In language, we tend to use "or" to mean "xor" or "exclusive or". This version is true when one of the inputs is true, but not both. This is why the "yes" to "or" questions play as jokes.
@@Anonymous-df8it No, I would have to say, “either x or y, but not both,” not just “either x or y.” However, we often do say “or” when we mean “xor.” Do you want steak or chicken? Yes, both, please.
@@bethhentges a) Why wouldn't "either x or y" be sufficient? b) "However, we often do say “or” when we mean “xor.”" Your example question isn't meant to be taken literally; even if you interpret the or as xor, you still don't get the intended meaning (see 'is it a boy or a girl?')
Weirdly enough, a few days ago, I was thinking in bed "How would I introduce the concepts of Boolean logic to a middle school/high school class?" (I am totally serious) Your video tracked almost precisely with the way I would have laid it out (I didn't go into quantifiers, but I did cover a few things like DeMorgan's Laws, and various alternate notations). otoh, you taught me something I did not know (or at least remember?), the uniqueness quantifier ∃!
Turning the lights on by flipping the wall switch, and then turning them off. 1+1=0 Compare two circuits: one in series, one in parallel. Then put a switch in each circuit.
I know us French people tend to make everything different when it comes to maths, but I just wanted to tell you that for us, 0 is always a natural number and 1 is never prime, except if you wanna define it otherwise but I've never seen anyone do so yet
For some reason in the USA, in K-12 ed, and the first two years of college, we make a distinction between natural numbers (positive integers) and whole numbers (non-negative integers). Then once you are in your third yr at college and start group theory/abstract algebra, then we change the definition of natural number to include zero. In the USA, the number written -3 is “negative three,” NOT “minus three.” The word “minus” should be used only for the operation of subtraction. In everyday life, we often hear “minus” used incorrectly as “negative.” Also, in the USA -3 is an integer, but it’s not a whole number, because the whole numbers are the non-negative integers only. I tell my students that definitions develop over time. They start as a general description, and they get more precise as the object becomes more understood. Along the way, “edge cases” are sometimes included and other times not. It’s important to know what those edge cases are so that when you engage with a new person/course/text, you will know you need to agree as to whether or not the definition is inclusive of the edge case or not. For the purpose of the new discussion we need to know: Is zero a natural number? Can a line be parallel to itself? Is a rectangle a trapezoid? When we say suppose a and b are two _____ , are we allowing them to be the same _____ , or are we assuming they are distinct?
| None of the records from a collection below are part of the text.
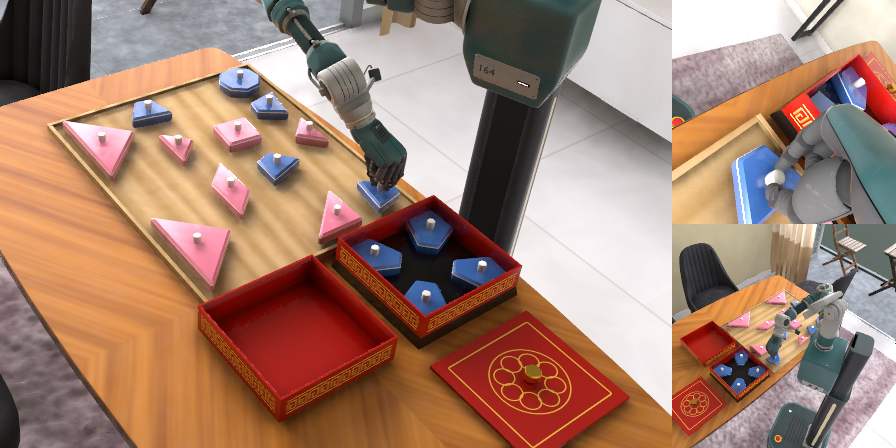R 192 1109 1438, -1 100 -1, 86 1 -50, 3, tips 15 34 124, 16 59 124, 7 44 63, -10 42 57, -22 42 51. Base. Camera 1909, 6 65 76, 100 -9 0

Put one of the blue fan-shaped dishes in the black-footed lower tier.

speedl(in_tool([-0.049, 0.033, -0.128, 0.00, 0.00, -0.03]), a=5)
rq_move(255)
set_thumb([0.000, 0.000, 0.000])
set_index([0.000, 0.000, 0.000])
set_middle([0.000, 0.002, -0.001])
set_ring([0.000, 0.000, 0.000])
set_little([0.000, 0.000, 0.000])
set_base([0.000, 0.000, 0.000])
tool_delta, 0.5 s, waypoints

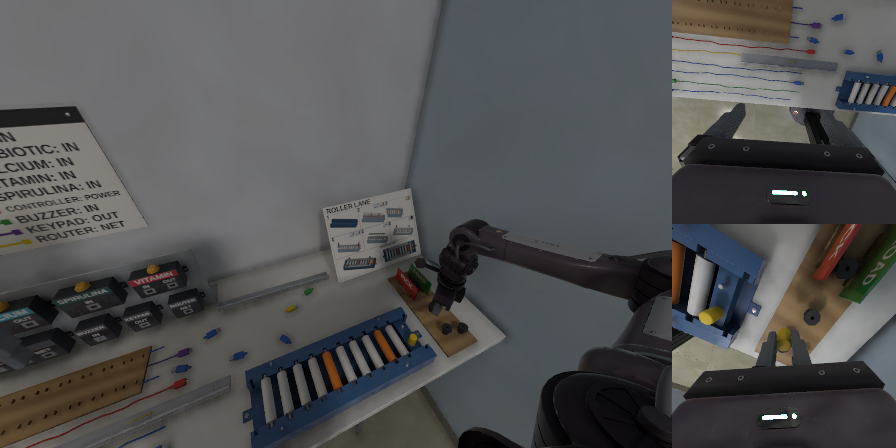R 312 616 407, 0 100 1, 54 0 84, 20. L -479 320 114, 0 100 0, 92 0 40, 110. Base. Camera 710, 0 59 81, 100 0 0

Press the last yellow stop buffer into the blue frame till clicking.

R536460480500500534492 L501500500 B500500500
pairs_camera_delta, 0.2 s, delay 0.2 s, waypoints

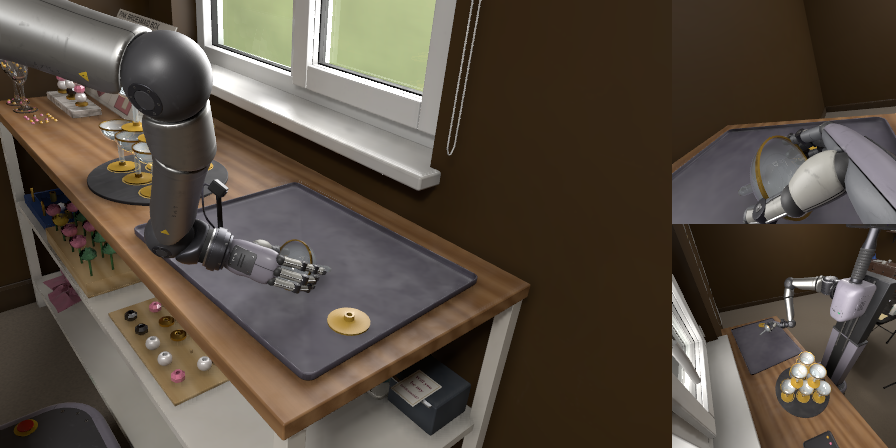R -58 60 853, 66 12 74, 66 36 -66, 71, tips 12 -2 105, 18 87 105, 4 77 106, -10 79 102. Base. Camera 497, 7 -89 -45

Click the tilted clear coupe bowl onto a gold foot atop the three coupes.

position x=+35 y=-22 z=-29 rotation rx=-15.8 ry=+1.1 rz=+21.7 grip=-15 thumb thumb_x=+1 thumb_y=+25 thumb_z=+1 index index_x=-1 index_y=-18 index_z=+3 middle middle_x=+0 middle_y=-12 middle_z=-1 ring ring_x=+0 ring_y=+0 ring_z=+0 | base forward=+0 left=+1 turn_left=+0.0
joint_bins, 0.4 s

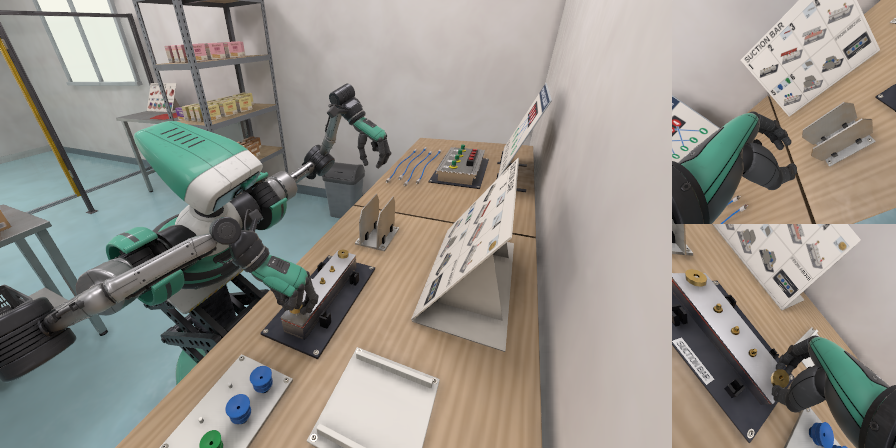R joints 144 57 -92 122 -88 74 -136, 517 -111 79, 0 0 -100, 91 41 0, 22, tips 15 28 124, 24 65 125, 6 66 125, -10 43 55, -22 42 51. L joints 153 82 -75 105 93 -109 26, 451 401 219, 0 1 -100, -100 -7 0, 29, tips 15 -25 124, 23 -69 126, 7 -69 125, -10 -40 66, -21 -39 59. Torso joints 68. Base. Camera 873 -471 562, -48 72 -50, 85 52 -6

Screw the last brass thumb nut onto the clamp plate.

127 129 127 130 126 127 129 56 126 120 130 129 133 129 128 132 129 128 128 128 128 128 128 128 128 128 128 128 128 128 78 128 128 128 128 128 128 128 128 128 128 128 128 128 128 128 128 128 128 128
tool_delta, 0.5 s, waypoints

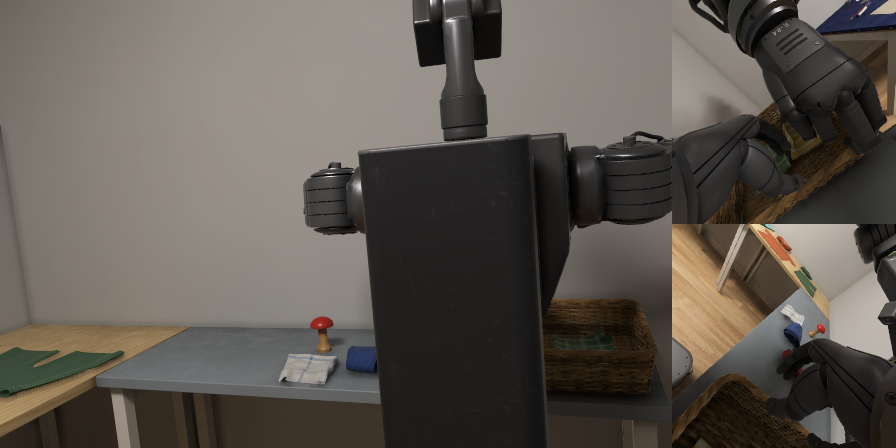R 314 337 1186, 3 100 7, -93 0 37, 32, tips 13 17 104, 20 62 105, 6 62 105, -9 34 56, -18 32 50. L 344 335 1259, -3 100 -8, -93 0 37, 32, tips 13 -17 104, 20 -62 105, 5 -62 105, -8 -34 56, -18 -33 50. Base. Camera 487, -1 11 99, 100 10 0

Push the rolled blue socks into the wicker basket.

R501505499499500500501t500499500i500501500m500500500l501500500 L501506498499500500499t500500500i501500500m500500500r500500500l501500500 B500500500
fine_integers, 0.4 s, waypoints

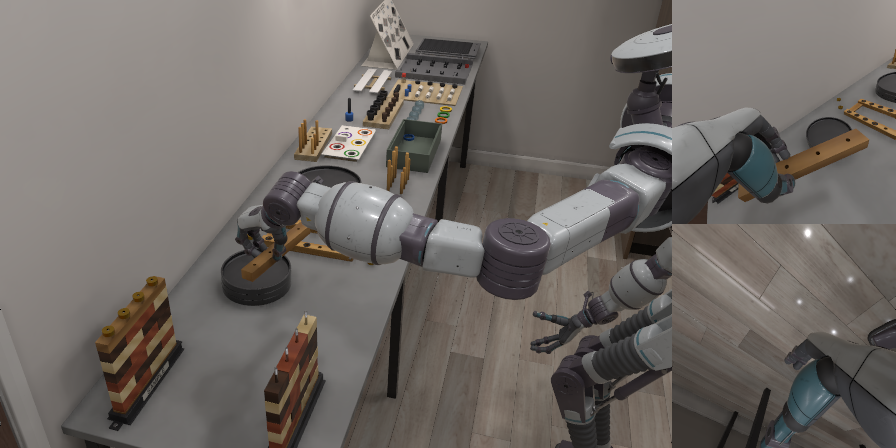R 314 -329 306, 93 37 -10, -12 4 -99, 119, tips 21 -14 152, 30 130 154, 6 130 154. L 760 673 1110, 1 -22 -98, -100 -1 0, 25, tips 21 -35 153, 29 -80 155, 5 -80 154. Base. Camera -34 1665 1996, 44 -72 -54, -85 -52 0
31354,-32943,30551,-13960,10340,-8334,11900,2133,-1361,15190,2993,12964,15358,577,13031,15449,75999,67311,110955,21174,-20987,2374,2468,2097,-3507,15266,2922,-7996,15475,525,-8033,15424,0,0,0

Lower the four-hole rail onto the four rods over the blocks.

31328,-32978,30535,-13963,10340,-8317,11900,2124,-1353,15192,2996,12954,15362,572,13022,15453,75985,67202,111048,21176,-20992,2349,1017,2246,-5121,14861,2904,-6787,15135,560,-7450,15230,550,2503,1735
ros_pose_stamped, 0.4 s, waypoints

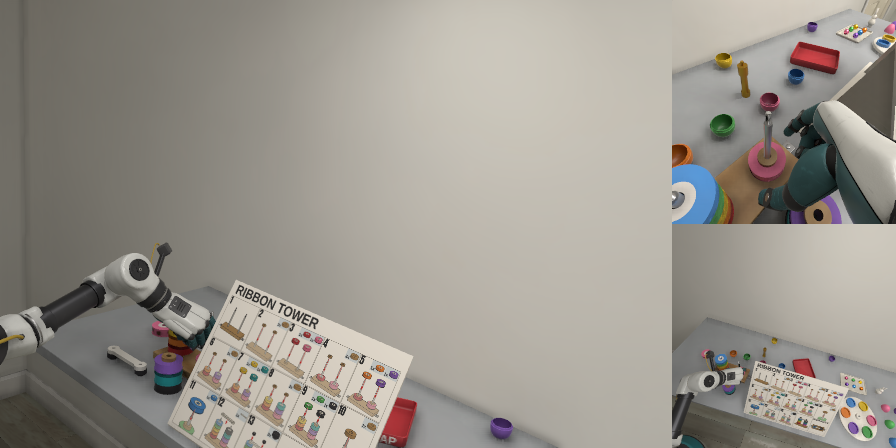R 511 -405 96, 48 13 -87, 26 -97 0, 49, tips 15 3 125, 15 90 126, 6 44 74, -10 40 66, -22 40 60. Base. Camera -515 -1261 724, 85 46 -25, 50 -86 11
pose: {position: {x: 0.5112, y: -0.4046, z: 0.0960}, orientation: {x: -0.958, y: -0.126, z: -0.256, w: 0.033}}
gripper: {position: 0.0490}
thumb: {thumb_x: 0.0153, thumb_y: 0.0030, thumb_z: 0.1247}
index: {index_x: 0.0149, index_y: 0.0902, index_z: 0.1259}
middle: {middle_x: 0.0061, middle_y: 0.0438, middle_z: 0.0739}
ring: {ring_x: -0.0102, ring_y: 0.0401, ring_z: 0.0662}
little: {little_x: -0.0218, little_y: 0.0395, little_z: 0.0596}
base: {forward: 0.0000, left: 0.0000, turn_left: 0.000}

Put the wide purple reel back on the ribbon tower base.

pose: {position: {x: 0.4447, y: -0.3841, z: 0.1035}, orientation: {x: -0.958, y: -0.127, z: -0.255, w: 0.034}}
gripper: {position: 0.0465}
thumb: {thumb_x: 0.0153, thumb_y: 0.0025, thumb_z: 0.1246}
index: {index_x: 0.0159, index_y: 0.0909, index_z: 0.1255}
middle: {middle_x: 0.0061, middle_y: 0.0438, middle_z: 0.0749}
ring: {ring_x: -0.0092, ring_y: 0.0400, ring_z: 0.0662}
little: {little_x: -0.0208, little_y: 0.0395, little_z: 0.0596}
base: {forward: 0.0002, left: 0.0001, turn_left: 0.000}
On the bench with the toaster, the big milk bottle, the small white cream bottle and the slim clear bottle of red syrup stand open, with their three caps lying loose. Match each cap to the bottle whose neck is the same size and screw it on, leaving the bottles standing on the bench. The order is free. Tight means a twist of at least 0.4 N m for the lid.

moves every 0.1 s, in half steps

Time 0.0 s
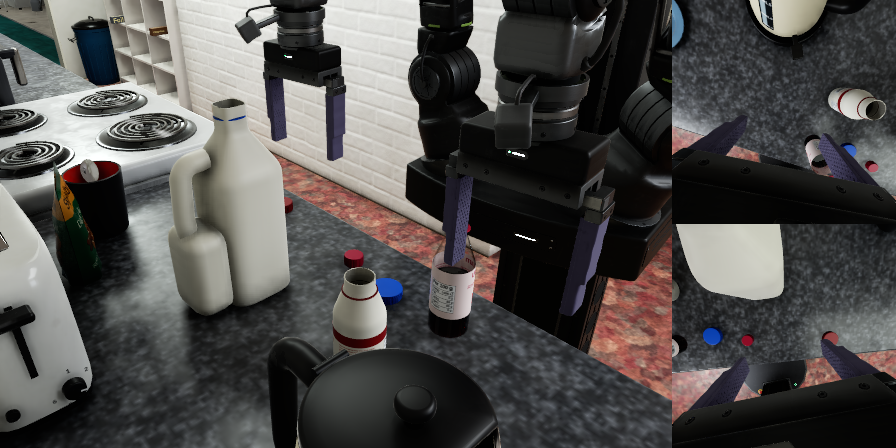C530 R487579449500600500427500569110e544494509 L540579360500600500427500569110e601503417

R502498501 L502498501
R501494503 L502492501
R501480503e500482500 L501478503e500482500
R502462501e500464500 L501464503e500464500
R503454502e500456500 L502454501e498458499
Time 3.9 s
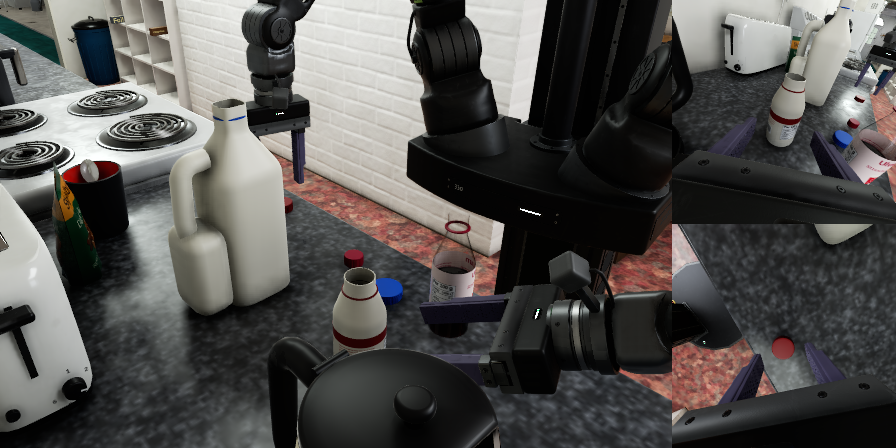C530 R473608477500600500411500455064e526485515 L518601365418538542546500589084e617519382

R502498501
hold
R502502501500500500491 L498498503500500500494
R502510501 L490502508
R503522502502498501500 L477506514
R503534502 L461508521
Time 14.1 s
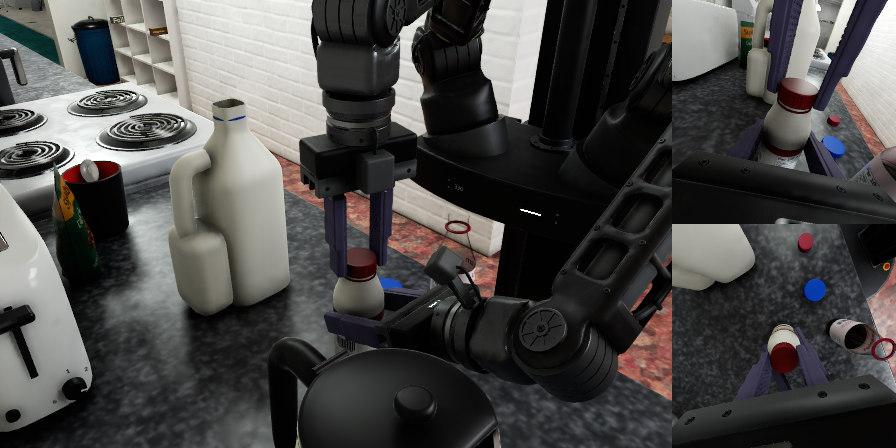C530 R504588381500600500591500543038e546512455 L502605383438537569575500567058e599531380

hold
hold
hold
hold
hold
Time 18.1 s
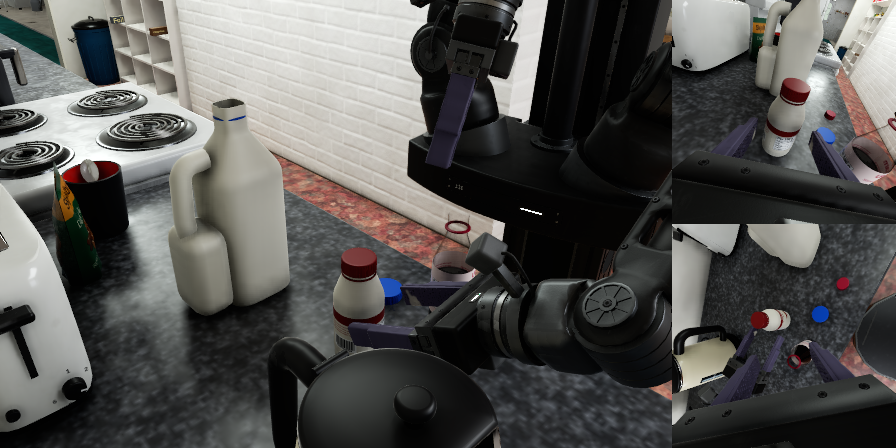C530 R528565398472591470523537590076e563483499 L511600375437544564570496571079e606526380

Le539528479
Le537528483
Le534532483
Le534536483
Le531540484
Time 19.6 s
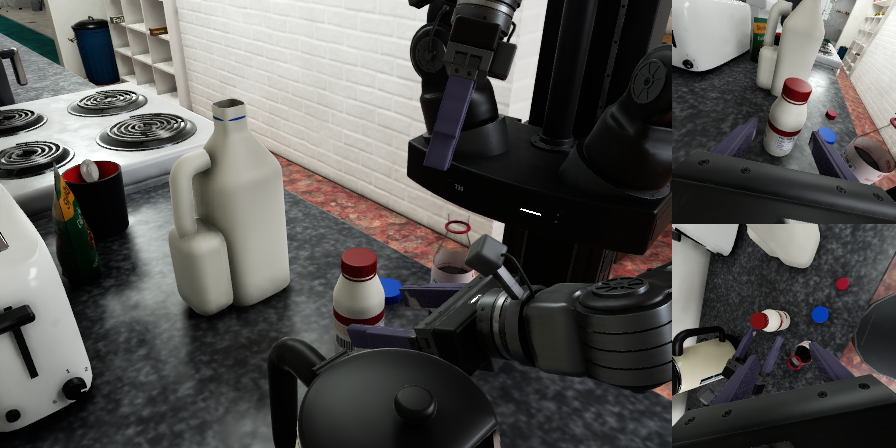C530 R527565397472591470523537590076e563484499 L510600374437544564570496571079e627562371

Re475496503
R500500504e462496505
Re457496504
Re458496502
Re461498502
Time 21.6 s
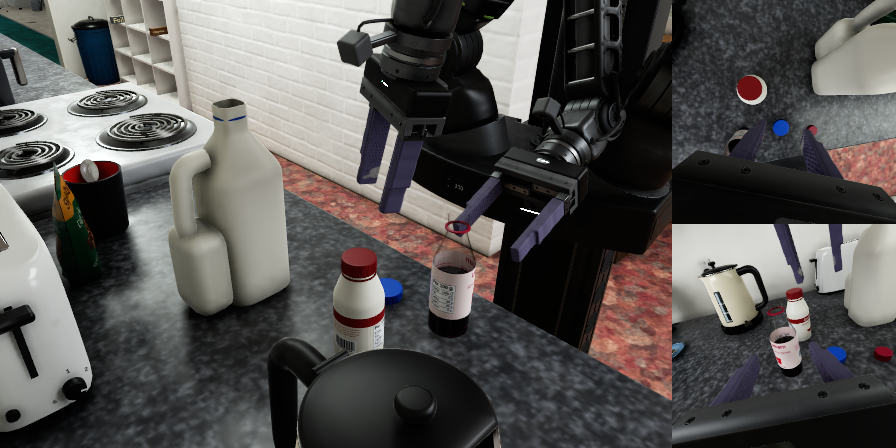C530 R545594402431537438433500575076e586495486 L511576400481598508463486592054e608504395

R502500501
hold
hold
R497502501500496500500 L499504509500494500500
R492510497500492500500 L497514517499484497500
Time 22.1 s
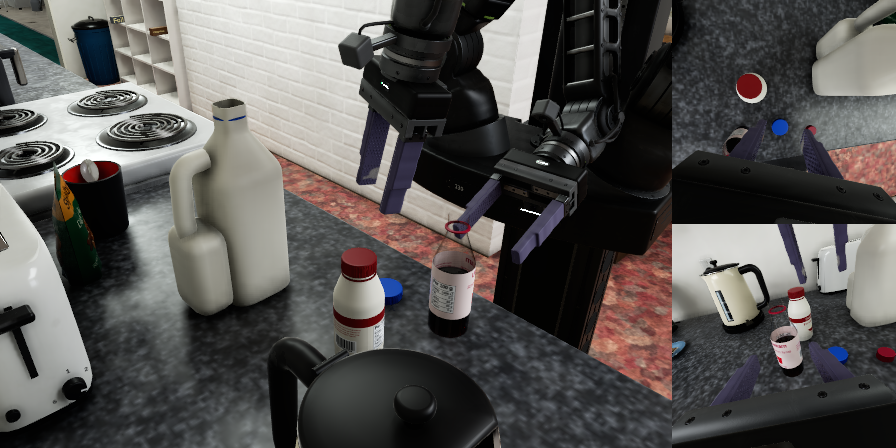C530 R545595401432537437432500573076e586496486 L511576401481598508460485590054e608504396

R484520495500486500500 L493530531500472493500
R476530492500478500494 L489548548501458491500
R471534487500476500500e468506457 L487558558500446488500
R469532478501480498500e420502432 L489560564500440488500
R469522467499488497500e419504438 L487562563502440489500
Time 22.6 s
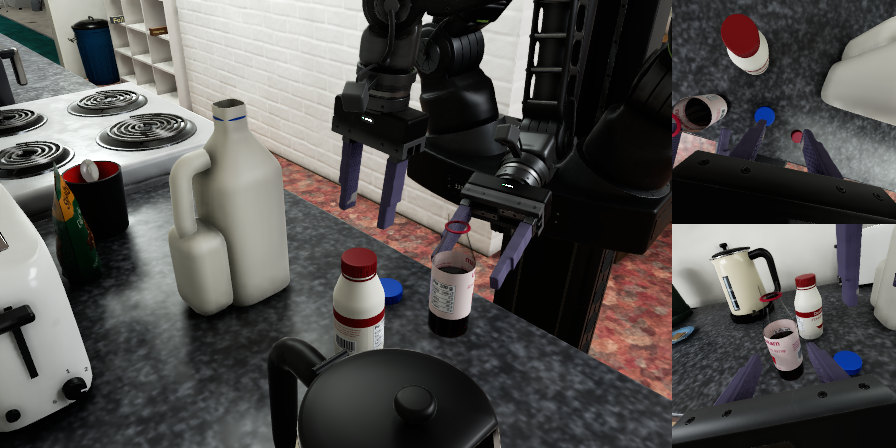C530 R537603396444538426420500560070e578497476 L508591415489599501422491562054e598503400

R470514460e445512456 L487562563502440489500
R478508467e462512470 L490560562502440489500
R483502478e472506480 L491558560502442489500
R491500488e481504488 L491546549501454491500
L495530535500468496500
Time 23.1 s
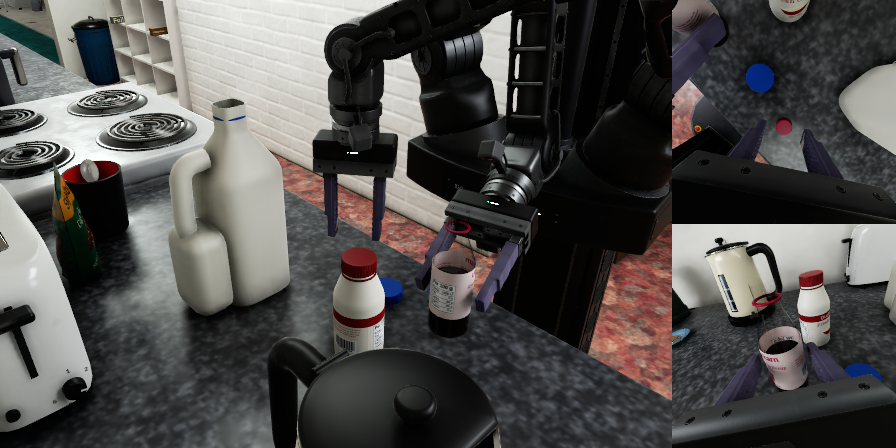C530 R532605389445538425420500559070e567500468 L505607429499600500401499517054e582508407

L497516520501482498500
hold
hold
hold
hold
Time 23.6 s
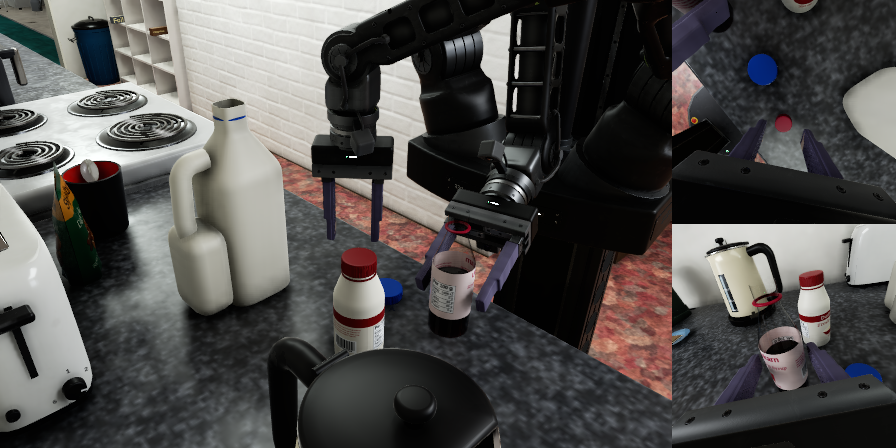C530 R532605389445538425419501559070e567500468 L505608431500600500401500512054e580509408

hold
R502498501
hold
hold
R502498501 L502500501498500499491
Regardless of which choice we make, we need to keep that in mind as we go forward in the statements of new theorems and definitions.
So glad to hear I'm not the only one who remembers the AND symbol as the n in fish n' chips (it's also how i remember the difference between union and intersection in set theory)
For the cover: (btw I’m 12 but still understands this due to knowing Python and JavaScript) If any number (variable x) that is real number and not zero, there will be at least one real number (variable y) that when multiplied to x, result becomes 1. Example: x = 5; y = 0.2; xy = 1 x = 0.01; y = 100; xy = 1 x = -255; y = -255; xy = 1 x = pi; y = 1/pi; xy = 1 x = 1.23e+300; y = 1.23e-300; xy = 1 x = cos(0); y = cos(0); xy = 1 x = 69420; y = 1/69420; xy = 1 Invalid because they’re not real numbers or is 0 x = infinity x = i x = 0
27:03 funny how "and/or" was part of the ending. I guess outside mathematical logic "or" is more commonly understood as "xor". If we apply that to the frase it could be "and + xor", or just "or". From a boolean point if view, I think "or" is enough, but to comply with common practice for language and communication it is better to use "and/or"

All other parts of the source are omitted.